Date: June 15, 2003
I'm often called in to fix a problem with as little information as "it's broke." Finding what's "broke" can be like finding a needle in a haystack in today's complex installations. As a result, It's common to see misdiagnosed problems.
When these situations arise, I use the following steps to help identify the root cause of the problem.
Define the problem precisely The most effective problem definition includes "who, what, when, where, and how much." A single sentence is usually better than a long description because it forces you to focus on the real problem and to eliminate extraneous information.

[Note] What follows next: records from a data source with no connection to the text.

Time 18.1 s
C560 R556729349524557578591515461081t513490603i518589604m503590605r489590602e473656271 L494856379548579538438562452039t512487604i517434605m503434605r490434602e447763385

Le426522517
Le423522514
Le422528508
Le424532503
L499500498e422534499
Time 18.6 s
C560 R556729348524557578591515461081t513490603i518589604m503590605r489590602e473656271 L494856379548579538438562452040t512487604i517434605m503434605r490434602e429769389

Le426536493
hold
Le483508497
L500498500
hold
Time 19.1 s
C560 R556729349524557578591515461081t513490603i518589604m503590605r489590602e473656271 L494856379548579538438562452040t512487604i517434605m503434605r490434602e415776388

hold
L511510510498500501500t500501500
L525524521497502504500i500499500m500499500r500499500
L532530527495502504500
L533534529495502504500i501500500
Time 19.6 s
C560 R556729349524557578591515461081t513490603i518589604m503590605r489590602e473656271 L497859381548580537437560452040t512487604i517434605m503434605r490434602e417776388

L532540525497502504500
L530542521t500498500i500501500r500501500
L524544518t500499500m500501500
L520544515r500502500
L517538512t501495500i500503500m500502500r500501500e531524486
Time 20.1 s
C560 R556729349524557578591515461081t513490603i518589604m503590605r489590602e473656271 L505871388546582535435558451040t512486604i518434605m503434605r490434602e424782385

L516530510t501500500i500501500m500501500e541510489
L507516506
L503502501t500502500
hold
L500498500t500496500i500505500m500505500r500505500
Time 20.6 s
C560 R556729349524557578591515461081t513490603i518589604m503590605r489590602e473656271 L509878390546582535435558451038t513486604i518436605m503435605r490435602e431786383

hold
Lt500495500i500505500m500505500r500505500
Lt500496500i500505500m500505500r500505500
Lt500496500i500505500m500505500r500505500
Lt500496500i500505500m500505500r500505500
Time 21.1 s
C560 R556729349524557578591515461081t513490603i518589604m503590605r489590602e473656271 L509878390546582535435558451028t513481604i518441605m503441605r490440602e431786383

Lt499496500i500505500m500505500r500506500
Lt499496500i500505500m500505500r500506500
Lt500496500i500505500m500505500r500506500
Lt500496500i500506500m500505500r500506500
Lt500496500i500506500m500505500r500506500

For example, "All end users in Dallas running the payroll application experienced an increase in response time from 1 to 5 seconds starting on Monday at 10am."
Draw a picture showing all hardware and software components associated with the problem. For example a payroll application might look something like:
Hardware Path : PC Browser -> Network -> Web Servers -> Appl Servers -> Database Server -> SAN
Software Path: Browser -> TCP/IP -> Payroll Application -> Database -> OS -> Multipath I/O -> SAN
Draw a time line showing all changes to the components in the picture. This includes hardware, OS, microcode, software, upgrades, new applications, tuning, user load, data volume, etc. Indicate on the timeline when the problem started.
Identify possible causes based on the symptoms and the timing of the changes. The last change is the likely cause of the problem, but there may be more than one possible cause.
Validate the cause of the problem Does the "cause" match the observed symptoms? Where else would you expect the problem to occur? Is it occuring? If not be, this may not be the cause of the problem.